Part-time instructors have won widespread support from students and workers at the university, throughout New York City and beyond. The day before the strike ended, The New School student supporters began a 24/7 occupation of the University Center in response to the administration’s threat that it would withhold pay and health care benefits from adjuncts if they continued striking. Students issued a list of demands, including a tuition refund for lost instruction time, a tuition freeze, the resignation of President McBride, the disbandment of the board of trustees and its replacement by a body run by the school’s faculty and students.
A school-wide vote of no confidence in the current administration and board of trustees has already been signed by over 1,000 students, staff, part-time and full-time faculty, alumni, parents and other New School community members.
As important as these expressions of opposition are, the fight against the subordination of academic life to private profit can only be successful if it is expanded beyond the campus.
Part-time faculty are part of the working class and, like millions of workers in the city, the country and the world, they face the same problems and confront the same enemies: the powerful corporate and financial powers and their political representatives. This was demonstrated clearly when the US Congress and the Biden administration intervened to block a strike by 120,000 railroad workers earlier this month and imposed a pro-company contract, which workers previously rejected.

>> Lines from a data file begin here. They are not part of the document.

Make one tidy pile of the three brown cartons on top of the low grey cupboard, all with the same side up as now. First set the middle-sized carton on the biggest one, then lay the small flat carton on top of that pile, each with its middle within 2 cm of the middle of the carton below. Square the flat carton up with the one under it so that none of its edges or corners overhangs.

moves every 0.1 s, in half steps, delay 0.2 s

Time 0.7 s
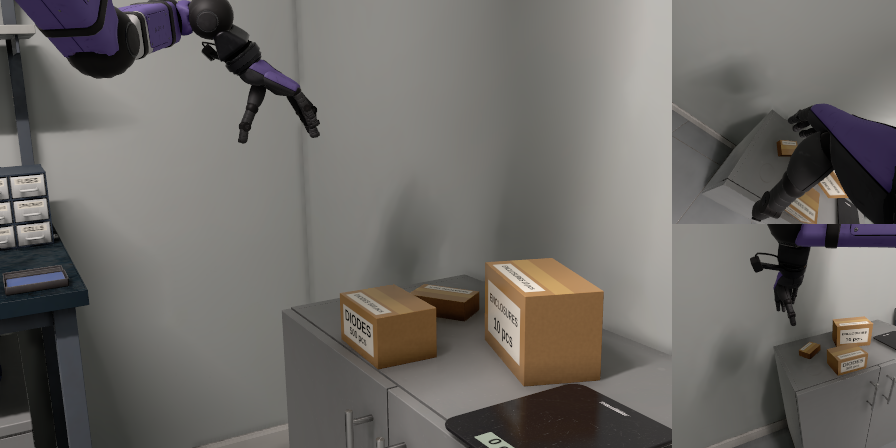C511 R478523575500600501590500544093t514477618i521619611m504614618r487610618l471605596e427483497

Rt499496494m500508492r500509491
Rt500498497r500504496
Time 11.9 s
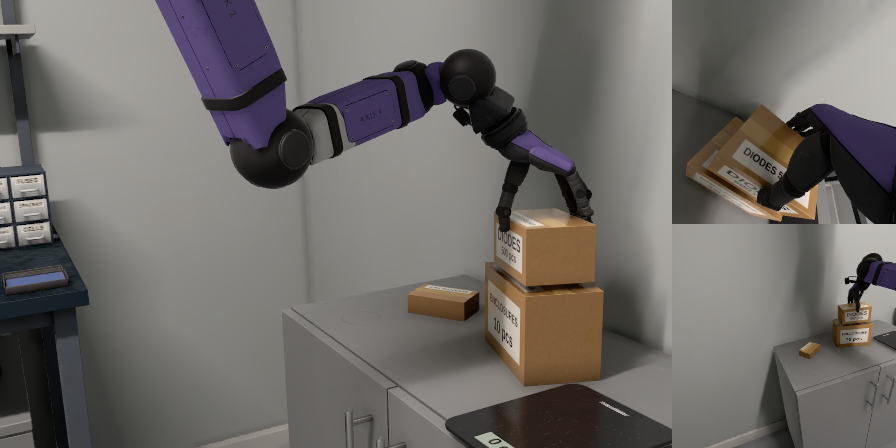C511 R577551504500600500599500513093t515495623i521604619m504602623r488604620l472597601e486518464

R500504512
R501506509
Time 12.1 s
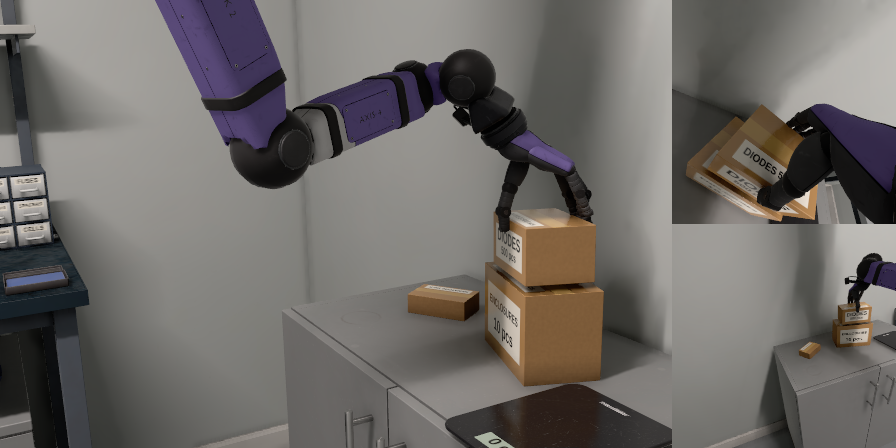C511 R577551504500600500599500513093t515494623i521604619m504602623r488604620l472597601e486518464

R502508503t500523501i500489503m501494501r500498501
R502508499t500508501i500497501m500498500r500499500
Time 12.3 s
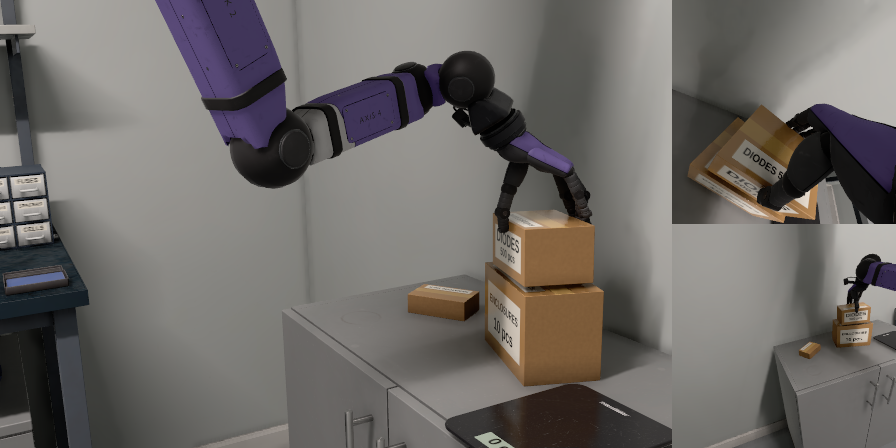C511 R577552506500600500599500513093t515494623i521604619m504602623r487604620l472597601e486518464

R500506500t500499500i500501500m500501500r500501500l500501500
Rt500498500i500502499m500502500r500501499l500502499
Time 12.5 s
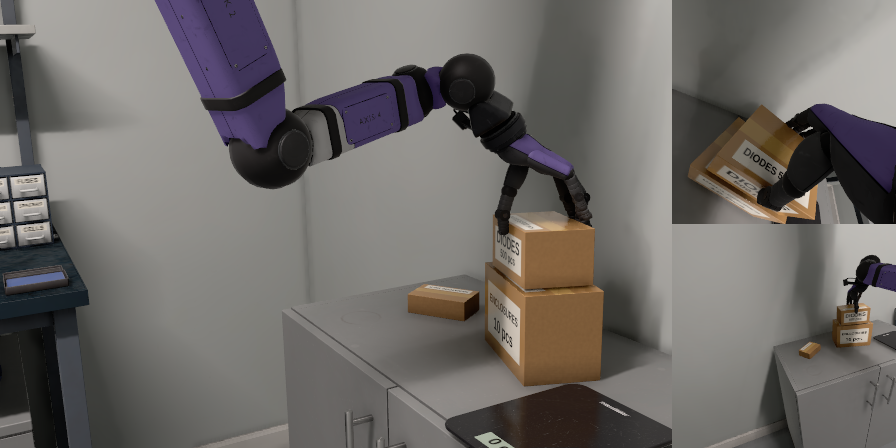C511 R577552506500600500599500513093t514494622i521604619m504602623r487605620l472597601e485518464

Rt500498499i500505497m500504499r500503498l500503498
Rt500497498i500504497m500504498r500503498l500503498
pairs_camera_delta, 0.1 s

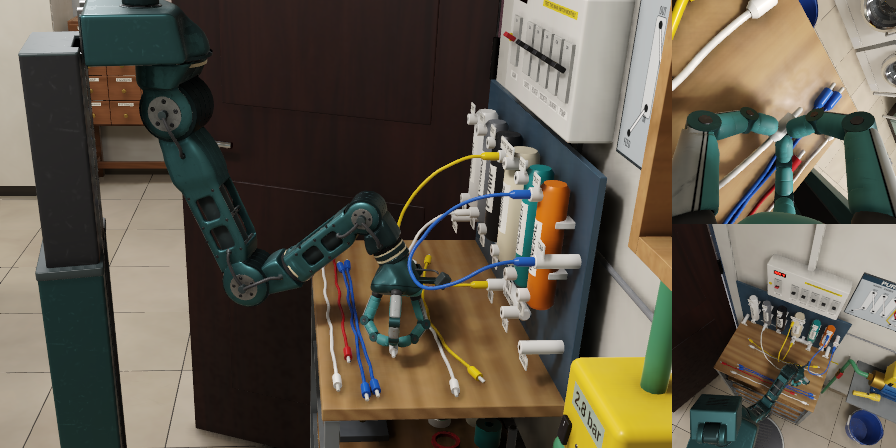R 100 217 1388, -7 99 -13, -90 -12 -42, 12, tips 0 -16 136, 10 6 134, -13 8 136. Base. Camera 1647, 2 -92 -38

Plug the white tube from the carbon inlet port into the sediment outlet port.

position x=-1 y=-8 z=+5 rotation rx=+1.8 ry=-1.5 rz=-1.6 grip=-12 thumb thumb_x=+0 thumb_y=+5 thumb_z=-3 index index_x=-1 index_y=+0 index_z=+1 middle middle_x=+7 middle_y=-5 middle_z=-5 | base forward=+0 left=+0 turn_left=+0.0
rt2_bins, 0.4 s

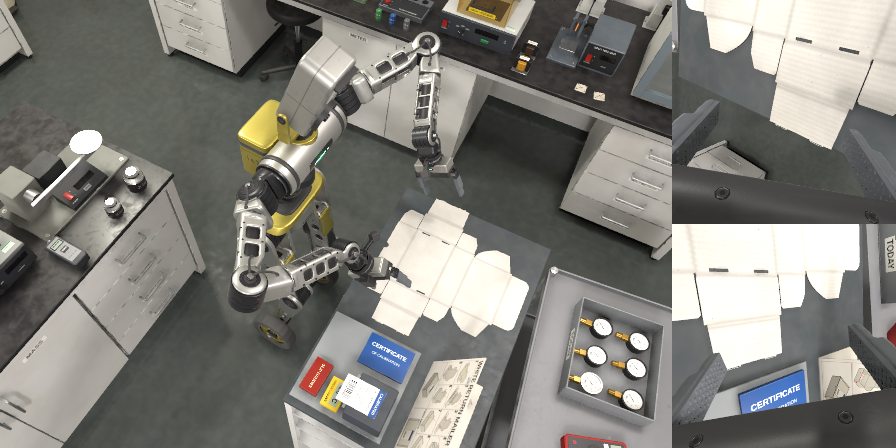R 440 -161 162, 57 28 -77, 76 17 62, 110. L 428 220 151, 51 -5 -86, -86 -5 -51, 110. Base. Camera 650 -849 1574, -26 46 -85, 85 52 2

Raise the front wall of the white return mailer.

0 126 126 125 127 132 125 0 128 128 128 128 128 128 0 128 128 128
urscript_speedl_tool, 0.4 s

This dictatorial measure was backed by both corporate-controlled parties, including so-called progressives in the Democratic Party like New York Congresswoman Alexandria Ocasio-Cortez.
New School academic workers must take the conduct of the struggle out of the hands of the UAW bureaucracy and fight for the broader mobilization of the working class, independent of the union bureaucracy and the Democratic Party, who are both bitterly hostile to the interests of workers.
Educators and students at The New School should appeal to students and youth, faculty and educators, health care and transit workers, as well as industrial workers, to develop a powerful counteroffensive against capitalism and the social inequality, dictatorship and war it produces.